Monopolies were (as the House has observed) only tolerated evils, and at best upon trial; a clause, therefore, was inserted in the contracts to Mackenzie, annulling the obligation, if the Court of Directors should resolve to abolish the monopoly; but at the request of Mr. Sulivan the contract was without difficulty purged of this obnoxious clause. The term was made absolute, the monopoly rendered irrevocable, and the discretion of the Directors wholly excluded. Mr. Hastings declared the reserved condition to be no longer necessary, "because the Directors had approved the monopoly."
The Chiefs and Councils at the principal factories had been obliged to certify the quantity and quality of the opium before its transport to Calcutta; and their control over the contractor had been assigned as the reason for not leaving to those factories the management of this monopoly. Now things were changed. Orders were sent to discontinue this measure of invidious precaution, and the opium was sent to Calcutta without anything done to ascertain its quality or even its quantity.
An office of inspection had been also appointed to examine the quality of the opium on its delivery at the capital settlement. In order to ease Mr. Sulivan from this troublesome formality, Mr. Hastings abolished the office; so that Mr. Sulivan was then totally freed from all examination, or control whatsoever, either first or last.
These extraordinary changes in favor of Mr. Sulivan were attended with losses to others, and seem to have excited much discontent. This discontent it was necessary in some manner to appease. The vendue-master, who was deprived of his accustomed dues on the public sales of the opium by the private dealing, made a formal complaint to the board against this, as well as other proceedings relative to the same business. He attributed the private sale to "reasons of state"; and this strong reflection both on the Board of Trade and the Council Board was passed over without observation. He was quieted by appointing him to the duty of these very inspectors whose office had been just abolished as useless. The House will judge of the efficacy of the revival of this office by the motives to it, and by Mr. Hastings giving that to one as a compensation which had been executed by several as a duty. However, the orders for taking away the precautionary inspection at Patna still remained in force.

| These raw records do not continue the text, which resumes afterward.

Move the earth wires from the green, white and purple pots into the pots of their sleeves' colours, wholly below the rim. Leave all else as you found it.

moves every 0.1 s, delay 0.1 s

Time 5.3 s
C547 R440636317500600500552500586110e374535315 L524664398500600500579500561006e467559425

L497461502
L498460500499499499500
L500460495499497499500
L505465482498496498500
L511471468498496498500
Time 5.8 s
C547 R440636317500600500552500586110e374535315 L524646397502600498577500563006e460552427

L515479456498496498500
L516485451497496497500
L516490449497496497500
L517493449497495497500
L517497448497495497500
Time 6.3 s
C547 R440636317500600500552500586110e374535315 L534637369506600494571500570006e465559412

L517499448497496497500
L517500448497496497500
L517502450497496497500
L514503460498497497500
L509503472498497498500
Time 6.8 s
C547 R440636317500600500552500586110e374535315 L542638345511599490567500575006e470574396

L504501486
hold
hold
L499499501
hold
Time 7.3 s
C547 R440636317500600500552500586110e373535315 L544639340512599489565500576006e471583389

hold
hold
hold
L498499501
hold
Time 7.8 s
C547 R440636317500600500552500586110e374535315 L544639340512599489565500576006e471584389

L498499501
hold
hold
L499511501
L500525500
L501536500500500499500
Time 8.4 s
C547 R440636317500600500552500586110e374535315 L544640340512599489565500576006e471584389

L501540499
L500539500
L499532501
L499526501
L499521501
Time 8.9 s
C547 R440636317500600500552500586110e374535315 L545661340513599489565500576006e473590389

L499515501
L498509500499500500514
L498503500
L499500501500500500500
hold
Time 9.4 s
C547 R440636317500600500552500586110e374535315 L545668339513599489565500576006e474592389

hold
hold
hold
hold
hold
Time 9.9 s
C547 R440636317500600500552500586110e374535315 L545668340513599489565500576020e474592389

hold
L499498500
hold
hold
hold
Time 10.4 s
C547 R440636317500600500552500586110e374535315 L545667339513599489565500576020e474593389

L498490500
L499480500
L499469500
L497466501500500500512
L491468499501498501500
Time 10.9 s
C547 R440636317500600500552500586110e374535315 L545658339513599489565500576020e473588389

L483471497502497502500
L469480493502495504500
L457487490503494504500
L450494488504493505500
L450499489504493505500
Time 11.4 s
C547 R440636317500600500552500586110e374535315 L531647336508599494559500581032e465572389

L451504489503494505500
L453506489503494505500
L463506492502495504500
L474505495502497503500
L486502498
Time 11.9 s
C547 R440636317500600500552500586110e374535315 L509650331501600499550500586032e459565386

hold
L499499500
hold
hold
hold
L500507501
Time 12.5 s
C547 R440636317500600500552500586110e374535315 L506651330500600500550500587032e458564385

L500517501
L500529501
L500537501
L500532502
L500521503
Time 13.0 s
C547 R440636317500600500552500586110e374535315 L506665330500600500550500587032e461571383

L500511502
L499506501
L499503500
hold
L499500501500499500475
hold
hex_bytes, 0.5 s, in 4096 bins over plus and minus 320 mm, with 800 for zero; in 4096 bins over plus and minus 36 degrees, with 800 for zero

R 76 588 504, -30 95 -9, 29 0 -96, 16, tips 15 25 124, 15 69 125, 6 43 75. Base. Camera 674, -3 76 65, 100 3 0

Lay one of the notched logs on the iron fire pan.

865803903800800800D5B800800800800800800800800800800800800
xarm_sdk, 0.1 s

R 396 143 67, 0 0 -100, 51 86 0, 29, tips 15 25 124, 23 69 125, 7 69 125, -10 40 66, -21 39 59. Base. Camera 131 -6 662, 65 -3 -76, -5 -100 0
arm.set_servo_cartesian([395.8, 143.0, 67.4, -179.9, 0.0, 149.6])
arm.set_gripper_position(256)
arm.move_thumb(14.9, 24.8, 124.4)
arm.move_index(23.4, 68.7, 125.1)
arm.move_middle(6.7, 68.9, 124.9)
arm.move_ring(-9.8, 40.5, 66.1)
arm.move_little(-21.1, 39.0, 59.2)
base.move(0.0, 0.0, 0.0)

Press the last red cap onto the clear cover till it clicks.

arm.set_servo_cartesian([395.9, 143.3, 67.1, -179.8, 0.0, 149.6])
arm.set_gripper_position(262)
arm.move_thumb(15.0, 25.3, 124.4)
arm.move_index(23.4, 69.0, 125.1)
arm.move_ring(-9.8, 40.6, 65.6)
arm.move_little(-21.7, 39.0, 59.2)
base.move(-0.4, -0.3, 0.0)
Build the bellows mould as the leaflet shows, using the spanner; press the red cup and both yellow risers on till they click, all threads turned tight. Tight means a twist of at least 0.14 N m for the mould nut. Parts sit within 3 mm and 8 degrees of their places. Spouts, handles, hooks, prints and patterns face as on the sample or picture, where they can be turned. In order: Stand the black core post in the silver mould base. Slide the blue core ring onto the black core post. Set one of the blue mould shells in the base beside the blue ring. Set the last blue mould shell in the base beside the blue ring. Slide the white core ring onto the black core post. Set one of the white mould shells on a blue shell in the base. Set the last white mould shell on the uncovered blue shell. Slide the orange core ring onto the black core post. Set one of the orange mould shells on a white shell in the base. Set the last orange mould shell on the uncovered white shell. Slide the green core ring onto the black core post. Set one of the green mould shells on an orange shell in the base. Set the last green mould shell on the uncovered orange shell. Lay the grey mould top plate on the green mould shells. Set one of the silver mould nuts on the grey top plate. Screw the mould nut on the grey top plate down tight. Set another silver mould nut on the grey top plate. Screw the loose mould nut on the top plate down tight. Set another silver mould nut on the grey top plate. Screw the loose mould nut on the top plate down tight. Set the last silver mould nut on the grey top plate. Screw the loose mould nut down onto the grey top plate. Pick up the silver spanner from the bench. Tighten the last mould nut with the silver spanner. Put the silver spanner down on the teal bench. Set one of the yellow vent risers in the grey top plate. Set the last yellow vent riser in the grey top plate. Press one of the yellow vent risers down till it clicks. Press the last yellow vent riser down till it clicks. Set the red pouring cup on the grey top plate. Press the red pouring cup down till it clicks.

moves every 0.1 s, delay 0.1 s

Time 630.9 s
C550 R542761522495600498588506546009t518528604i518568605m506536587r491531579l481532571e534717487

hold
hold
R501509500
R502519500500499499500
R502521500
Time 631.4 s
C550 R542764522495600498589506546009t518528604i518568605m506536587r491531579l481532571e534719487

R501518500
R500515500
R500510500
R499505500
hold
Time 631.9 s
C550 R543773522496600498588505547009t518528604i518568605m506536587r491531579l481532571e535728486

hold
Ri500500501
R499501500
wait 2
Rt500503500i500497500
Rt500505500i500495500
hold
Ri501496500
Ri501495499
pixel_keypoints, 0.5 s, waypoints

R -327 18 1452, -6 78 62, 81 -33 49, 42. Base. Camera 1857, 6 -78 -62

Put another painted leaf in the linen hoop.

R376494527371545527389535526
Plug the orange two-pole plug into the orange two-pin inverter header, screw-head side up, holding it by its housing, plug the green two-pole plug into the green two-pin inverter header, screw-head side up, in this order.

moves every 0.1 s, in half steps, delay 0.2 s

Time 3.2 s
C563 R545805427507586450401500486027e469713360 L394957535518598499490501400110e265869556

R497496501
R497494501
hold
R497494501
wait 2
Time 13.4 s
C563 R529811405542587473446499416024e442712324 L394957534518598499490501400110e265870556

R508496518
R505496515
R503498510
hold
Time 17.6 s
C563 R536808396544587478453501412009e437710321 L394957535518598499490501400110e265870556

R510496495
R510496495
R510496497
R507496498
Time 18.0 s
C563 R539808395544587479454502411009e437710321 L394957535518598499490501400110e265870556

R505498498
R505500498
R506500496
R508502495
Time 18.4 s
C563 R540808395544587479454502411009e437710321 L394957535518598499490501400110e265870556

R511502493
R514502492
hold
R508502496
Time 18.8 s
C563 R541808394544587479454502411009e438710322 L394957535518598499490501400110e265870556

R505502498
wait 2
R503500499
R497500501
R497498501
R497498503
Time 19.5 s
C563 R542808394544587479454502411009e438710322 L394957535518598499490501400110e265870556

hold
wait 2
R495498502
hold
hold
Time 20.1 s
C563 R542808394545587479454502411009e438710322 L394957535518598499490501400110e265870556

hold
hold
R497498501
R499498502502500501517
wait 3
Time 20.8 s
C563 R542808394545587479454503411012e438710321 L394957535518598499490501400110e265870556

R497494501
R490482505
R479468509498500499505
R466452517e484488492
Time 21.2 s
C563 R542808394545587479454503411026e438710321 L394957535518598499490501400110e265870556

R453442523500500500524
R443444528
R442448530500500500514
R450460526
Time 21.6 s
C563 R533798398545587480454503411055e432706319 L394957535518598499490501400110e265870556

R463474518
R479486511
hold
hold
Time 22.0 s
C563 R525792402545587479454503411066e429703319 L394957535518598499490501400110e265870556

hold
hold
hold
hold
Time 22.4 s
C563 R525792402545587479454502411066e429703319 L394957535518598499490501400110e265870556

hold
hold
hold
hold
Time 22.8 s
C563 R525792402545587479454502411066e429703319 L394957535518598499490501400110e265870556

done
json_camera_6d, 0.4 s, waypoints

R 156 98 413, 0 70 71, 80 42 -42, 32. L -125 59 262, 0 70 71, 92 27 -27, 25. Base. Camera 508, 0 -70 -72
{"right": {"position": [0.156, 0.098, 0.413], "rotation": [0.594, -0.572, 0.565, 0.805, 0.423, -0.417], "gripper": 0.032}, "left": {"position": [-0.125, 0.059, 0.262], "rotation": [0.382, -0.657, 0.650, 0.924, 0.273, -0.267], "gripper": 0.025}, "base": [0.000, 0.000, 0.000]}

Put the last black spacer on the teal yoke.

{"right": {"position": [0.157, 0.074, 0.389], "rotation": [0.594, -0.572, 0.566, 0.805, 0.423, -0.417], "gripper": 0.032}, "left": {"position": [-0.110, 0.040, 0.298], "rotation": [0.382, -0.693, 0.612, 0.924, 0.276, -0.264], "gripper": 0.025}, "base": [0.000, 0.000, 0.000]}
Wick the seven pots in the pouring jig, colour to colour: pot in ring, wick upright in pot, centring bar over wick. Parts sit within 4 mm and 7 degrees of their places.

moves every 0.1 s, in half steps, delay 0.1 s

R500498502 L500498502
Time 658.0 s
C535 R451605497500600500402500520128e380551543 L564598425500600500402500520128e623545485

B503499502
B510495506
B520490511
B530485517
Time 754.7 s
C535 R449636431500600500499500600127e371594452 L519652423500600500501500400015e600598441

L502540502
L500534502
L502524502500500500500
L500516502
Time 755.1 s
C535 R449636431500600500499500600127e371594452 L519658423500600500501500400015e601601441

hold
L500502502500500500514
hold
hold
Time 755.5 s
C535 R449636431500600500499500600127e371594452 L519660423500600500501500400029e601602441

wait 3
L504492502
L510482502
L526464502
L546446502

Some benefits, which had been given to former contractors at the discretion of the board, were no longer held under that loose indulgence, but were secured to Mr. Sulivan by his contract. Other indulgences, of a lesser nature, and to which no considerable objection could be made, were on the application of a Mr. Benn, calling himself his attorney, granted.
Your Committee, examining Mr. Higginson, late a member of the Board of Trade, on that subject, were informed, that this contract, very soon after the making, was generally understood at Calcutta to have been sold to this Mr. Benn, but he could not particularize the sum for which it had been assigned,—and that Mr. Benn had afterwards sold it to a Mr. Young. By this transaction it appears clearly that the contract was given to Mr. Sulivan for no other purpose than to supply him with a sum of money; and the sale and re-sale seem strongly to indicate that the reduction of the penalty, and the other favorable conditions, were not granted for his ease in a business which he never was to execute, but to heighten the value of the object which he was to sell. Mr. Sulivan was at the time in Mr. Hastings's family, accompanied him in his progresses, and held the office of Judge-Advocate.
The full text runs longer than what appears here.